Generative models for business

In this blog I will explain how generative language models can be used to create new products. My goal for this blog is to give you a framework for using generative models to improve any process. By the end of this blog, you should have a clear understanding of how to use these models for your purposes.

GPT for business

The boom in ChatGPT has shown that the next word prediction approach can closely approximate the human thought process. We can expect to see many ChatGPT-based products this year. (While ChatGPT is used here as an example, there are many other LLMs, some of which have a big advantage for business use - they are open source).

In practice, you can create new products using generative models, so let's show how to do it using an example "sandbox problem": We want to build a product AnswerGPT.com - a service that can answer any question using Google.com.

The algorithm for the model will be:

  1. Input the user's question

  2. Generate a query to the Google search engine based on the user's question

  3. Summarise the top 10 documents

  4. Return the answer to the user.

There are several ways to build this service.
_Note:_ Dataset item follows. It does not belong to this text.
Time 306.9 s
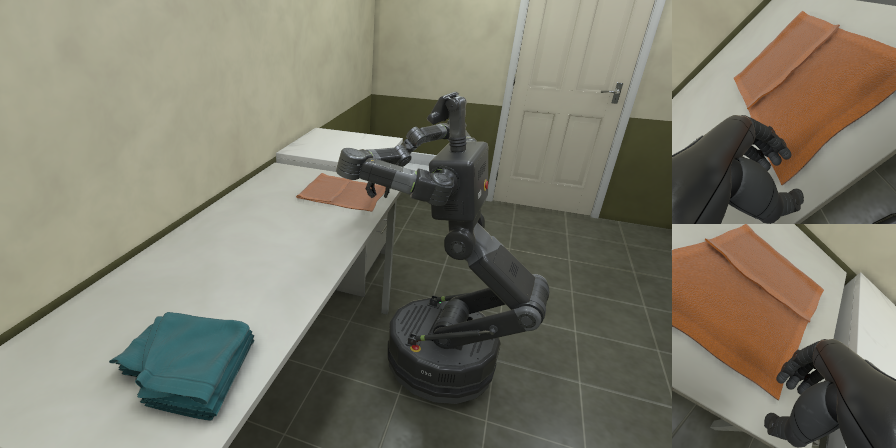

This blog will cover the simplest MVP implementation and a practical state-of-the-art implementation. For the sake of brevity, let's assume that we already have a competent summarisation model and focus only on the query generator. However, the same principles apply to building the summarisation model.

One of the prerequisites is a strong base generative LLM. Fortunately, there are many open source models available, and they are improving every day.

MVP

Lets just use some available for your generation model. Simple as that, a decent LLM prompt for query generation will work.

Practical SOTA

What if we could improve our search query generator model to give us an advantage in the market of SearchTooledGPT services? Reinforcement learning on human feedback (RLHF) offers a solution. By training a reward model on pairs of answers, we can optimize the search query generator model to generate better queries. Here's how the pipeline would work:

  1. The generator produces a couple of search queries.

  2. For each query, we call Google search and summarize the results.

  3. We rank the resulting summarizations with the reward model.

  4. We optimize the policy against the reward model (finetune or ptune).

To simplify things, we can assume that the reward model is a BERT-like language model.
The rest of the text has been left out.